Overlooking IP Clauses In Commercial Deals
IP doesn’t only live in “IP documents”. It’s often buried inside everyday commercial arrangements - like licensing terms, usage rights, branding permissions, and ownership of deliverables.
If you’re signing supplier or customer agreements, it’s worth checking whether:
- you’re granting rights to use your brand or content (and if so, on what terms),
- you’re promising exclusivity or restrictions that limit your growth,
- you’re agreeing to broad indemnities around IP that don’t match your risk appetite.
If you’re setting up new customer-facing terms, it can be helpful to ensure your Website Terms and Conditions clearly cover IP ownership, permitted use of your content, and restrictions on copying or reselling where relevant.
Key Takeaways
- An IP health check is a practical review of what IP your business has, who owns it, how it’s protected, and where the risks are.
- Most NZ businesses have valuable IP even if they’re not “tech” businesses - your brand, content, designs, systems, and confidential know-how can all be core assets.
- Common triggers for an IP health check include rebranding, launching a product, hiring contractors, bringing on co-founders or investors, scaling marketing, or preparing for due diligence.
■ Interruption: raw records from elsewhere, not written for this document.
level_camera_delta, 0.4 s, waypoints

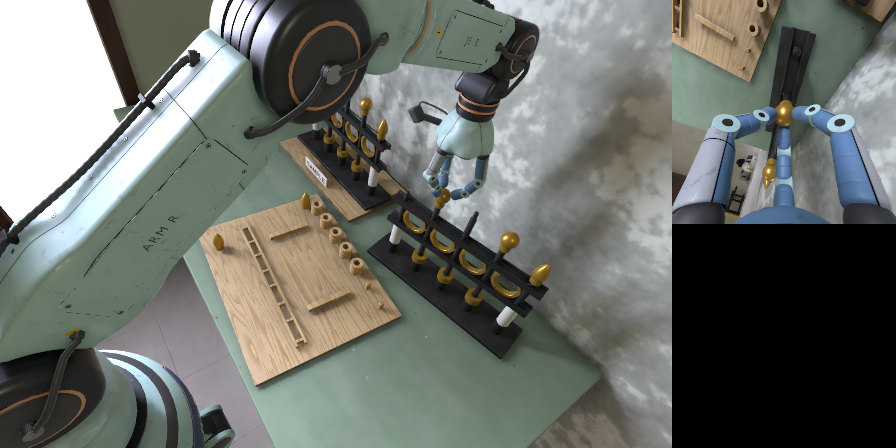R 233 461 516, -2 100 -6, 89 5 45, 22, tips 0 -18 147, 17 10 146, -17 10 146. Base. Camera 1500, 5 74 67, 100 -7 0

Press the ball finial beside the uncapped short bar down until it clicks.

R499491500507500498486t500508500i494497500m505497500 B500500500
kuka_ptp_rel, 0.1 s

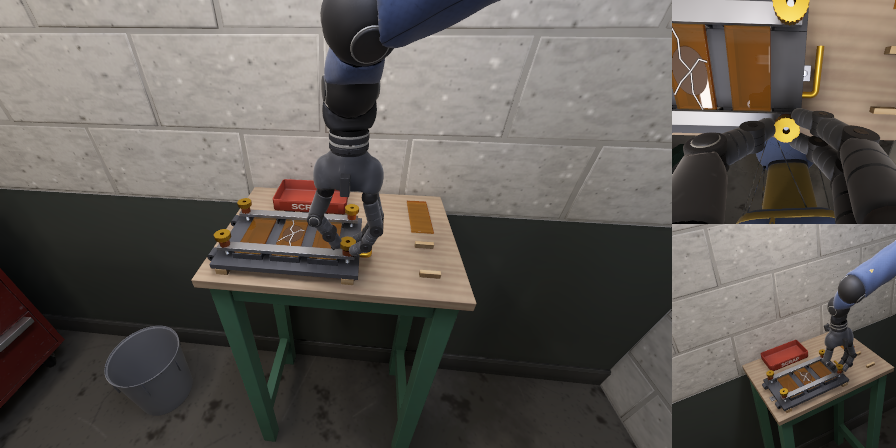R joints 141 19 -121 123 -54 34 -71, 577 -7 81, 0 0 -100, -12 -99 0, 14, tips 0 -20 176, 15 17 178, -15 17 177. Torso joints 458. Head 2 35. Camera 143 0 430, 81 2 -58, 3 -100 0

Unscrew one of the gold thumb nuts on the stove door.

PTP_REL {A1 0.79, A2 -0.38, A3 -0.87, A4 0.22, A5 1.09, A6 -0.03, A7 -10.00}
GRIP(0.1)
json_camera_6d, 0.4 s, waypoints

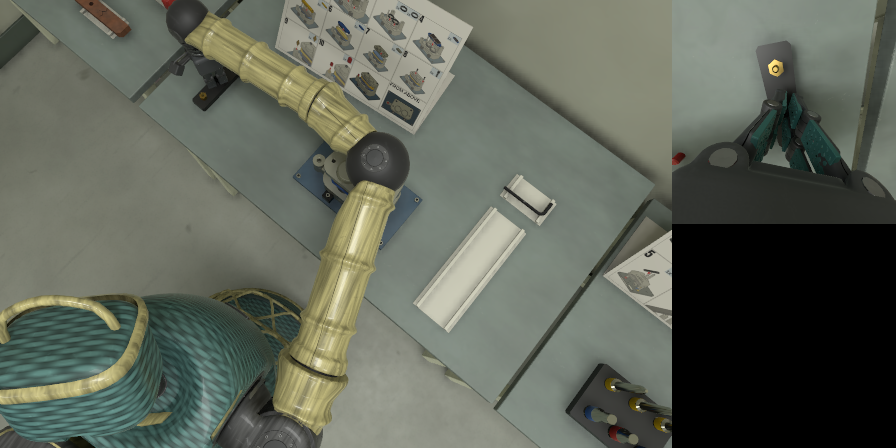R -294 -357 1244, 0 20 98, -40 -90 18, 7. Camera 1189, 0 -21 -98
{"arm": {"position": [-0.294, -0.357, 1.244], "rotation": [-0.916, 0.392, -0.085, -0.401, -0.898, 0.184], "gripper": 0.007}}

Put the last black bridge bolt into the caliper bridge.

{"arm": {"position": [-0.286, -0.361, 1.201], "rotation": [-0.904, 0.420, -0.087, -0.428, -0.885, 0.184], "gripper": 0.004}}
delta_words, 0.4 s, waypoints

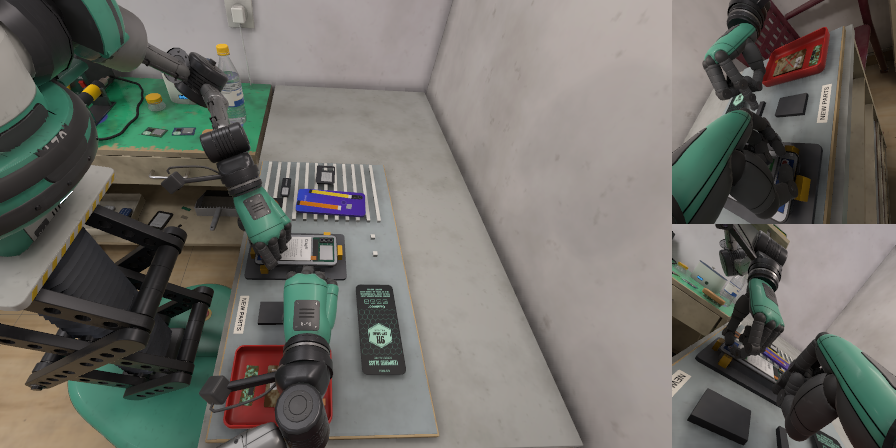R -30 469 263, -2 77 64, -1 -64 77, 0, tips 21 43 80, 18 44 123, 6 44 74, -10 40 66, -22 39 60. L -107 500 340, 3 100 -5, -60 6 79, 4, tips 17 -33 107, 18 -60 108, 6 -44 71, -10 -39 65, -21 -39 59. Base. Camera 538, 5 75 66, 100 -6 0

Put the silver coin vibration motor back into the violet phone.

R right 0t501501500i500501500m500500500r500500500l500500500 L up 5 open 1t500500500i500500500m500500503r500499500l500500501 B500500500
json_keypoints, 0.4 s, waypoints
- Ownership is often the biggest hidden risk, especially where contractors, agencies, or multiple founders were involved without clear written IP terms.
- Trade marks can be crucial for protecting your brand identity, while copyright and confidentiality protections help safeguard content, designs, code, and business know-how.
- Privacy compliance (including a clear Privacy Policy) matters when customer data and databases are part of your value, particularly under the Privacy Act 2020.